Are you avoiding success in your life purely by procrastinating? The words “productivity” and “procrastination” go together like oil and water. Twenty percent of people identify themselves as chronic procrastinators. Good news: Procrastinators can change their behaviors!
Procrastinators must first understand the problem in order to become more effective. The reason why you wait until the last minute does matter, but how much time you waste ignoring it matters more. Gossiping and daydreaming distracts us from completing the task. Although distractions existed before the world wide web, the internet helps people waste more time. Distractions are easy because they are enjoyable. The task is boring, uncomfortable, difficult or stressful. How will you resist?
Notice patterns of where the time goes. Are you leaving in the middle of a project to check Facebook? Are you avoiding the task by reading news stories and checking emails? Time yourself about how long it takes you to start or go back to the task from the time you enter the workplace. You’ll see in detail how long it takes. Once you see the time pass you’ll start to focus. It isn’t going to take a day to solve. It is going to take constant notice about the time to understand how much of it is wasted.
You can be a productive procrastinator with these suggestions:
- Reward yourself. Give yourself a five or ten minute break for every assignment you complete. Let the distraction be the motivation to complete the task.
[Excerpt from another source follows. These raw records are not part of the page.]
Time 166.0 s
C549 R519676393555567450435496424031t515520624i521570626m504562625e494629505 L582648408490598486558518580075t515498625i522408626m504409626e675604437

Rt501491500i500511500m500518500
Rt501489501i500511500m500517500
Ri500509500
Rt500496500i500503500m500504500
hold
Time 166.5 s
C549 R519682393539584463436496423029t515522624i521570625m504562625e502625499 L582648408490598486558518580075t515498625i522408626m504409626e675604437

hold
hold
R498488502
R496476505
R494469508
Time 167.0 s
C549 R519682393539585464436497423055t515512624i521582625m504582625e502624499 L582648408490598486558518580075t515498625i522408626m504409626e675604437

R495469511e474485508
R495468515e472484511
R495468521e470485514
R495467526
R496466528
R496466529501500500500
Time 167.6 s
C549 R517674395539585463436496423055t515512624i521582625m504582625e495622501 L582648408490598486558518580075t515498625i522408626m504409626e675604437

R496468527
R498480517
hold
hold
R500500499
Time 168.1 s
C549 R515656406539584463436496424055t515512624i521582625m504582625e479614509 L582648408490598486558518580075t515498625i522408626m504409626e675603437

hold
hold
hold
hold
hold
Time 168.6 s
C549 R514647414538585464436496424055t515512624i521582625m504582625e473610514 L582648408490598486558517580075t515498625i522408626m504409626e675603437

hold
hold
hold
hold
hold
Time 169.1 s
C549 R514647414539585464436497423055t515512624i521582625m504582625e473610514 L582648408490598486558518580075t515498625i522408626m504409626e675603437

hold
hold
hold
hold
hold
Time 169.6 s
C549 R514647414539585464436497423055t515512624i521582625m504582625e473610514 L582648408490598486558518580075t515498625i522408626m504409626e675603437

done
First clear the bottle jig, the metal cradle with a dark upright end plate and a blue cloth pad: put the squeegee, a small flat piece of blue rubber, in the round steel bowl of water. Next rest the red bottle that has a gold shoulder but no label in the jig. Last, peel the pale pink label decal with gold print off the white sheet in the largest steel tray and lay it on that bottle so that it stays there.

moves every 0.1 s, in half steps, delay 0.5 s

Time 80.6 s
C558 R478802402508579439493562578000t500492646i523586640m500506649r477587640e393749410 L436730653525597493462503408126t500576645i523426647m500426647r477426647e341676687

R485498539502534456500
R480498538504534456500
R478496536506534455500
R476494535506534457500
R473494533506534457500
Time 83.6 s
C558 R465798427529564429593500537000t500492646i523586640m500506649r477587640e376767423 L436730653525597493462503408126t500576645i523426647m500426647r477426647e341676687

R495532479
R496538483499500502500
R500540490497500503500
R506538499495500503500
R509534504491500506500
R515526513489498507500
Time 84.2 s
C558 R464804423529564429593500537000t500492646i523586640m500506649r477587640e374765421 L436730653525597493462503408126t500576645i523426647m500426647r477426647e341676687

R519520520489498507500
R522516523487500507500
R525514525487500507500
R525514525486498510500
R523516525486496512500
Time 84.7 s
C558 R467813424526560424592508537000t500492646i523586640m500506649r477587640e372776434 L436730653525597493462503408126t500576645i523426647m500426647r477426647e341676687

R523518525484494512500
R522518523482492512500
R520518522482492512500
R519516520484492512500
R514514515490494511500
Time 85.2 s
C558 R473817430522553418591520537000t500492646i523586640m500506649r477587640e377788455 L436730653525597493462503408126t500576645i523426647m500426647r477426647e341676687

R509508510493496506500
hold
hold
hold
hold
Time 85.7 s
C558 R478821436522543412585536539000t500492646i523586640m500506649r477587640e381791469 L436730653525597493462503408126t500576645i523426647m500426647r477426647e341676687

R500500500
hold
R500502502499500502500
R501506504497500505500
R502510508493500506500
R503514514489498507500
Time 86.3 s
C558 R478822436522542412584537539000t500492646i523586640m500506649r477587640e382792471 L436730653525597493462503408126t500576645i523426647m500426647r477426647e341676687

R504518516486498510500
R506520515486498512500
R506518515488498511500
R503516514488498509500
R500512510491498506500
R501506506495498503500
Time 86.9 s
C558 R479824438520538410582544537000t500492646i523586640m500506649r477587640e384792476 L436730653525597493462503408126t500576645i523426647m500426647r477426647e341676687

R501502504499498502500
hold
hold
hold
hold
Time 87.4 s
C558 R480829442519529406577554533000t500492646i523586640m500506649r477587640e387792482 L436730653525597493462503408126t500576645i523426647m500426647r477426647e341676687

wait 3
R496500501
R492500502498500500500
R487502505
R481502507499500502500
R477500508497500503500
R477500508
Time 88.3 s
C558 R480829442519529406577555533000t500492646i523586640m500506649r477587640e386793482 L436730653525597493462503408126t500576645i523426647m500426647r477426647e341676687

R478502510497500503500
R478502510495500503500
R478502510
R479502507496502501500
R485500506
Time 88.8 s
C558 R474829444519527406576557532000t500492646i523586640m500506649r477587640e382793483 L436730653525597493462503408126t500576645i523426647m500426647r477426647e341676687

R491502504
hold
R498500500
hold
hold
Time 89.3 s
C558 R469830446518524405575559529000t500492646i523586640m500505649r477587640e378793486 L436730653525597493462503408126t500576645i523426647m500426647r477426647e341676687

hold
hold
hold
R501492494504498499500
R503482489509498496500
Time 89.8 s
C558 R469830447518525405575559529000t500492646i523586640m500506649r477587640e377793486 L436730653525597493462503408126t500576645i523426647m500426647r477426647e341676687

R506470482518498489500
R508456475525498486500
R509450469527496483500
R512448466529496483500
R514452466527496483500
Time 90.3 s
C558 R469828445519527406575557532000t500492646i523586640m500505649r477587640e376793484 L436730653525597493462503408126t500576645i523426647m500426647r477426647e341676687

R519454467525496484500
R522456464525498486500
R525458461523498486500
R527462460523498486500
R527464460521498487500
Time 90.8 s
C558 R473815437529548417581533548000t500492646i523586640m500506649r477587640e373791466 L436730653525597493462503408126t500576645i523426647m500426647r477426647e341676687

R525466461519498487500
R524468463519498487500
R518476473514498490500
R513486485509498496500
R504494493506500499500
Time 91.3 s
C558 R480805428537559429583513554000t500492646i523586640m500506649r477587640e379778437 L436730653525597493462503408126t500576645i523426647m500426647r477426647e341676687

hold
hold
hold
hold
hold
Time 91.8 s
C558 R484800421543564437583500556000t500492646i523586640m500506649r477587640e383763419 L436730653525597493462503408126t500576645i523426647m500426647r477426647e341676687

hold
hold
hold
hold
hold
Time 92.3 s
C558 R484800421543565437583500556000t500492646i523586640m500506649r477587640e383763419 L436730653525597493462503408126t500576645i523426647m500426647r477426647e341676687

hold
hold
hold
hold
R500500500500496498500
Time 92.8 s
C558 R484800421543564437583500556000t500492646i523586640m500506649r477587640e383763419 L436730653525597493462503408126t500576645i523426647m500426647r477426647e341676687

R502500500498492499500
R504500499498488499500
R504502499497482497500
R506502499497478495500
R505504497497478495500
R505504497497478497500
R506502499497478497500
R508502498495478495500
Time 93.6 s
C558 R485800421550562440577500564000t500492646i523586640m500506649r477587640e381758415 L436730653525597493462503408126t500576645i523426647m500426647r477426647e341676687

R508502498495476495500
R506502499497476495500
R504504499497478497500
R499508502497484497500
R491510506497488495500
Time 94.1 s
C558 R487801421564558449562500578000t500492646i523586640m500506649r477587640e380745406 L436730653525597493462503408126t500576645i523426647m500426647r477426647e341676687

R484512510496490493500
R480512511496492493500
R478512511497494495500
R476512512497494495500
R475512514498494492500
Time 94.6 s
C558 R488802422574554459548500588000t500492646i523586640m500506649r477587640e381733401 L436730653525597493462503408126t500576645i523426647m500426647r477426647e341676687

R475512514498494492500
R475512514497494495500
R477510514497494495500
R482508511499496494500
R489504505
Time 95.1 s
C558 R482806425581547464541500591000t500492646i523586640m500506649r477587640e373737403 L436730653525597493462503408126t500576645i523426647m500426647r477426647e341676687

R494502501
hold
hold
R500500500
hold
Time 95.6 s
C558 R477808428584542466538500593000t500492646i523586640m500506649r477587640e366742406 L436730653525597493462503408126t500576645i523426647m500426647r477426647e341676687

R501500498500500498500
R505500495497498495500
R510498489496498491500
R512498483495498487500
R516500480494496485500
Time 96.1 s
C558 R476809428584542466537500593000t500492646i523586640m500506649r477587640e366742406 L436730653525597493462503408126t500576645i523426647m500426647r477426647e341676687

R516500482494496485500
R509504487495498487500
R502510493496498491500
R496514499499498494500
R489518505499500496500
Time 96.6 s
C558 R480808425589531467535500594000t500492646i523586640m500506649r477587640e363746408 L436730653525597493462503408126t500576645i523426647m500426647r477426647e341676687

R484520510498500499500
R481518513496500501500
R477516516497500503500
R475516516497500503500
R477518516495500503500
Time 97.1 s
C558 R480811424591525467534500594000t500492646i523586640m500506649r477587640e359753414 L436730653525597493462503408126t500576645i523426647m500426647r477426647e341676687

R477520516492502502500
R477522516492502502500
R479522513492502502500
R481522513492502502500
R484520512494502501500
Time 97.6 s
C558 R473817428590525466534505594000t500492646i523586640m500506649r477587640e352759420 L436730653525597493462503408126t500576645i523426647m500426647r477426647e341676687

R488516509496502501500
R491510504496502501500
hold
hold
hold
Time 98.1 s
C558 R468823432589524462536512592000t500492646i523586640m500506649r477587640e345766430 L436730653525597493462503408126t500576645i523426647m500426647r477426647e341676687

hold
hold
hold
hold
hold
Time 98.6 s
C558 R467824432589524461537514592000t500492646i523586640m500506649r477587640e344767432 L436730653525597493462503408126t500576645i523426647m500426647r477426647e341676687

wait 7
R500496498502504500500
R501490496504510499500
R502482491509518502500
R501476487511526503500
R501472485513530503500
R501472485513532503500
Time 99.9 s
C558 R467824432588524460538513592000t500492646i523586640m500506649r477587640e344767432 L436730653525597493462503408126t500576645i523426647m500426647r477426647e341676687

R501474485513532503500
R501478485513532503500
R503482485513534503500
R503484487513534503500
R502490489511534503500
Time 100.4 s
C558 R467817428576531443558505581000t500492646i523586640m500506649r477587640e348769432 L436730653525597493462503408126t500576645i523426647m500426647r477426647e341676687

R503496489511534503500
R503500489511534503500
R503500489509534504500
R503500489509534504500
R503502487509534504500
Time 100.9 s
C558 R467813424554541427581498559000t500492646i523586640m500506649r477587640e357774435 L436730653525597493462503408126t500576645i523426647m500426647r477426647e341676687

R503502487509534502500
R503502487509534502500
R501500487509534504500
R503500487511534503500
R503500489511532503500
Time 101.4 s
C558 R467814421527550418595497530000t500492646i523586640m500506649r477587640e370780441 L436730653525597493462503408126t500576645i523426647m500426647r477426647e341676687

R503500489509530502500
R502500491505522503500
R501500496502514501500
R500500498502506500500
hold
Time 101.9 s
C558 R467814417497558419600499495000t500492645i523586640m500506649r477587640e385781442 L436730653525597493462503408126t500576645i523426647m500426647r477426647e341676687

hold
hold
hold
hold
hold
- Break up a big project into tiny ones. Large projects require extra concentration and energy. Doing it all at once is tiring; when we are tired, our mind wanders. This encourages us to distract ourselves from the project. If the project is in tiny steps, we can get parts of it done until competition. Add easy tasks in-between the large project as relief.
- Offer self-deadlines. A deadline pushes us to do something. If we place self-deadlines on ourselves we can complete more. For example if you want to complete 10 tiny tasks or half of a large project today, this will motivate you to finish it on time.
- Remove high expectations. Daydreaming about the best PowerPoint presentation that has your co-workers on their feet is a high expectation. These kind of unrealistic fantasies set people up to fail. Revert to number two and take it slow.